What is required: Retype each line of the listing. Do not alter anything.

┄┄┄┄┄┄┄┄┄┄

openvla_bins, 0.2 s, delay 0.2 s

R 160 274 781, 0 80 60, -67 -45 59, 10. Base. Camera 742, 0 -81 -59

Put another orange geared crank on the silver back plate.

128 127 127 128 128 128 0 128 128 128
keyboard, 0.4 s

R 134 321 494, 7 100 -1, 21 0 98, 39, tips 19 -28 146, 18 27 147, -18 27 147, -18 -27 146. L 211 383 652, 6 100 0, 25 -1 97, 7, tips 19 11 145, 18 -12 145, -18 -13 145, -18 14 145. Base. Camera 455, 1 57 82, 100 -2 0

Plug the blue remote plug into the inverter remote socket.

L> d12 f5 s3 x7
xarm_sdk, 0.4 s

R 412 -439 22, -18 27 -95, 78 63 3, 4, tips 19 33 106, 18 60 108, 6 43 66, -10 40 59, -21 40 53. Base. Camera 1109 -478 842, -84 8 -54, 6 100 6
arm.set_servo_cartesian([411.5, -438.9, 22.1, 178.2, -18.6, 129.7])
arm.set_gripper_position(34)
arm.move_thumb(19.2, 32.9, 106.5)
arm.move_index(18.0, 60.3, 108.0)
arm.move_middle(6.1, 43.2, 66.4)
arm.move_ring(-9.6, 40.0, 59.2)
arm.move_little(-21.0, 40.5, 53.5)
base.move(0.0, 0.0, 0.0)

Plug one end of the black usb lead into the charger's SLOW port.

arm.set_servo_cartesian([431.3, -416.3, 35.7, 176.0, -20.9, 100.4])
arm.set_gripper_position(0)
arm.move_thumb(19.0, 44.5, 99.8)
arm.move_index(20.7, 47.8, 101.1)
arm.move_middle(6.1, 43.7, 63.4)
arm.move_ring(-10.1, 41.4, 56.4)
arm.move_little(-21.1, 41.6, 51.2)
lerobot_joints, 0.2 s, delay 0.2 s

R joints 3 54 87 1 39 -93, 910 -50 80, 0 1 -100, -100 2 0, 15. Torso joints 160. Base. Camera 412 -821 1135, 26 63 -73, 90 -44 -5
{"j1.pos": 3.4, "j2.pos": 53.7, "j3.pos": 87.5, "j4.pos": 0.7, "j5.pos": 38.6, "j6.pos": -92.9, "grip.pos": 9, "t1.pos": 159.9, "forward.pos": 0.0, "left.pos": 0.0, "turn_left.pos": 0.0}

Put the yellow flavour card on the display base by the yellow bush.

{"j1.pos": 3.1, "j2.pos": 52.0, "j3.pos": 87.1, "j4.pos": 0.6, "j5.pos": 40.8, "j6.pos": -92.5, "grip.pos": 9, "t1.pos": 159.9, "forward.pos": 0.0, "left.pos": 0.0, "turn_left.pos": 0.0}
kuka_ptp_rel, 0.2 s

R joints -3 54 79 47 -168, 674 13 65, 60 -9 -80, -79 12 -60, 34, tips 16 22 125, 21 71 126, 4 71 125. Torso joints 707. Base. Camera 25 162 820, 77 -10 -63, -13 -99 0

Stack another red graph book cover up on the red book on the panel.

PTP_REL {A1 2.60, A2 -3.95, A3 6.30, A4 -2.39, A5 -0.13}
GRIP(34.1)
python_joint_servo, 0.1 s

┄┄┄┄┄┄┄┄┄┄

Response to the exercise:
openvla_bins, 0.2 s, delay 0.2 s

R 160 274 781, 0 80 60, -67 -45 59, 10. Base. Camera 742, 0 -81 -59

Put another orange geared crank on the silver back plate.

128 127 127 128 128 128 0 128 128 128
keyboard, 0.4 s

R 134 321 494, 7 100 -1, 21 0 98, 39, tips 19 -28 146, 18 27 147, -18 27 147, -18 -27 146. L 211 383 652, 6 100 0, 25 -1 97, 7, tips 19 11 145, 18 -12 145, -18 -13 145, -18 14 145. Base. Camera 455, 1 57 82, 100 -2 0

Plug the blue remote plug into the inverter remote socket.

L> d12 f5 s3 x7
xarm_sdk, 0.4 s

R 412 -439 22, -18 27 -95, 78 63 3, 4, tips 19 33 106, 18 60 108, 6 43 66, -10 40 59, -21 40 53. Base. Camera 1109 -478 842, -84 8 -54, 6 100 6
arm.set_servo_cartesian([411.5, -438.9, 22.1, 178.2, -18.6, 129.7])
arm.set_gripper_position(34)
arm.move_thumb(19.2, 32.9, 106.5)
arm.move_index(18.0, 60.3, 108.0)
arm.move_middle(6.1, 43.2, 66.4)
arm.move_ring(-9.6, 40.0, 59.2)
arm.move_little(-21.0, 40.5, 53.5)
base.move(0.0, 0.0, 0.0)

Plug one end of the black usb lead into the charger's SLOW port.

arm.set_servo_cartesian([431.3, -416.3, 35.7, 176.0, -20.9, 100.4])
arm.set_gripper_position(0)
arm.move_thumb(19.0, 44.5, 99.8)
arm.move_index(20.7, 47.8, 101.1)
arm.move_middle(6.1, 43.7, 63.4)
arm.move_ring(-10.1, 41.4, 56.4)
arm.move_little(-21.1, 41.6, 51.2)
lerobot_joints, 0.2 s, delay 0.2 s

R joints 3 54 87 1 39 -93, 910 -50 80, 0 1 -100, -100 2 0, 15. Torso joints 160. Base. Camera 412 -821 1135, 26 63 -73, 90 -44 -5
{"j1.pos": 3.4, "j2.pos": 53.7, "j3.pos": 87.5, "j4.pos": 0.7, "j5.pos": 38.6, "j6.pos": -92.9, "grip.pos": 9, "t1.pos": 159.9, "forward.pos": 0.0, "left.pos": 0.0, "turn_left.pos": 0.0}

Put the yellow flavour card on the display base by the yellow bush.

{"j1.pos": 3.1, "j2.pos": 52.0, "j3.pos": 87.1, "j4.pos": 0.6, "j5.pos": 40.8, "j6.pos": -92.5, "grip.pos": 9, "t1.pos": 159.9, "forward.pos": 0.0, "left.pos": 0.0, "turn_left.pos": 0.0}
kuka_ptp_rel, 0.2 s

R joints -3 54 79 47 -168, 674 13 65, 60 -9 -80, -79 12 -60, 34, tips 16 22 125, 21 71 126, 4 71 125. Torso joints 707. Base. Camera 25 162 820, 77 -10 -63, -13 -99 0

Stack another red graph book cover up on the red book on the panel.

PTP_REL {A1 2.60, A2 -3.95, A3 6.30, A4 -2.39, A5 -0.13}
GRIP(34.1)
python_joint_servo, 0.1 s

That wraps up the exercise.